Когда я был молод, полвека назад, я вывез из Польши красивую полоняночку, и сделалась она мне женою. Давно ее уж нет, а я все не могу посмотреть в ту сторону, не вспомнив о ней!
Благословил он молодцов, а те уже в седлах, с оружием в руках. Тронулись в путь. Осень проходит, следом за нею зима… Они все не возвращаются. Старый Будрыс уже думает, что они погибли.
Закрутились снежные вихри. Всадник приближается, черной буркой прикрывает драгоценную поклажу.
– Там мешок у тебя? – говорит Будрыс. – Полон, наверно, новгородскими рублями?
– Нет, отец. Привез я тебе сноху из Польши.
В снежном облаке приближается всадник, бурка у него топорщится от драгоценной поклажи.
– Что это, сынок? Драгоценный янтарь?
– Нет, отец. Привез я тебе сноху из Польши.
Разыгралась снежная буря. Всадник скачет, под буркой драгоценную хоронит поклажу… Но еще не показал он добычи, как Будрыс уже гостей созывает на третью свадьбу.
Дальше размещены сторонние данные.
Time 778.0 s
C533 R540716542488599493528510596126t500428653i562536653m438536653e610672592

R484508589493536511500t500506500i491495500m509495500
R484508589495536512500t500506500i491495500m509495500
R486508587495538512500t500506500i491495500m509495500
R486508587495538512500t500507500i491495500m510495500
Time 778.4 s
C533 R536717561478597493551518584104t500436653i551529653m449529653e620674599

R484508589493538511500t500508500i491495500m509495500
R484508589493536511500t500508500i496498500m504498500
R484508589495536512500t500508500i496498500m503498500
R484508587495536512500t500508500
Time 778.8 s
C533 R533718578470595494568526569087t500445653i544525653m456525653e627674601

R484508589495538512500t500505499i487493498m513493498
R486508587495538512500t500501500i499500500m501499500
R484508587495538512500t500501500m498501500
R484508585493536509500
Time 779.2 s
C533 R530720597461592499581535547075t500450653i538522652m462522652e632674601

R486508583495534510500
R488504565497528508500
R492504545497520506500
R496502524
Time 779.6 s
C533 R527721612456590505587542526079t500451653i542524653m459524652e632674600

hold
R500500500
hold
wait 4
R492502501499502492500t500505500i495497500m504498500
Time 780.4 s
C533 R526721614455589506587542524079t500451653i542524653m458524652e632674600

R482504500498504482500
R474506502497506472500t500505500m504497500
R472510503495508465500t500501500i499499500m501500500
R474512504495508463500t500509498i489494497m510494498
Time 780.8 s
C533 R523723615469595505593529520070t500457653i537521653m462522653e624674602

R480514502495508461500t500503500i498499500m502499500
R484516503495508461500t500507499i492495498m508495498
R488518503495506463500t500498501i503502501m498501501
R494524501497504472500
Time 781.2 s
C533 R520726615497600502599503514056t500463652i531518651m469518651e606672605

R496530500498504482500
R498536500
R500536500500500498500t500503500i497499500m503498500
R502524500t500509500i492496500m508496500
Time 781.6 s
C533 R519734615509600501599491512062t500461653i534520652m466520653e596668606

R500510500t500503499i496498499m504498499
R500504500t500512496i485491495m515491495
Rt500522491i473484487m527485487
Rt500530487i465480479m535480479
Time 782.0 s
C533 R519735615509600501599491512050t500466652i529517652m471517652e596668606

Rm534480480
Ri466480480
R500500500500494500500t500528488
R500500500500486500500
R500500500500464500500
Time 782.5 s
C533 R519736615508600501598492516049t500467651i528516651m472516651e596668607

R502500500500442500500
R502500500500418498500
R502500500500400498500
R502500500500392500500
– Браво, господин профессор! – воскликнул граф. – Вы отлично произносите по-жмудски. Но кто вам сообщил эту прелестную дайну?
– Одна девица, с которой я имел честь познакомиться в Вильне у княгини Катажины Пац.
– А как зовут ее?
– Панна Ивинская.
– Панна Юлька! – воскликнул граф. – Ах, проказница! Как я сразу не догадался? Дорогой профессор, вы знаете жмудский и всякие ученые языки, вы прочитали все старые книги; но вас провела девочка, читавшая одни только романы. Она перевела нам на жмудский язык, и довольно правильно, одну из прелестных баллад Мицкевича, которой вы не читали, потому что она не старше меня. Если угодно, я могу показать вам ее по-польски, а если вы предпочитаете великолепный русский перевод, я вам дам Пушкина.
Признаться, я растерялся. Представляю себе радость дерптского профессора, напечатай я как подлинную дайну эту балладу о сыновьях Будрыса.
Вместо того чтобы позабавиться моим смущением, граф с изысканной любезностью поспешил переменить тему разговора.
– Так что вы знакомы с панной Юлькой? – спросил он.
– Я имел честь быть ей представленным.
– Что вы о ней думаете? Говорите откровенно.
– Чрезвычайно милая барышня.
– Вы говорите это из любезности.
– Очень хорошенькая.
– Гм…
– Ну конечно! Какие у нее чудесные глаза!
– Н-да!..
– И кожа необыкновенной белизны!.. Я вспоминаю персидскую газель, где влюбленный воспевает нежную кожу своей возлюбленной. «Когда она пьет красное вино, – говорит он, – видно, как оно струится в ее горле». Когда я смотрел на панну Ивинскую, мне пришли на память эти стихи.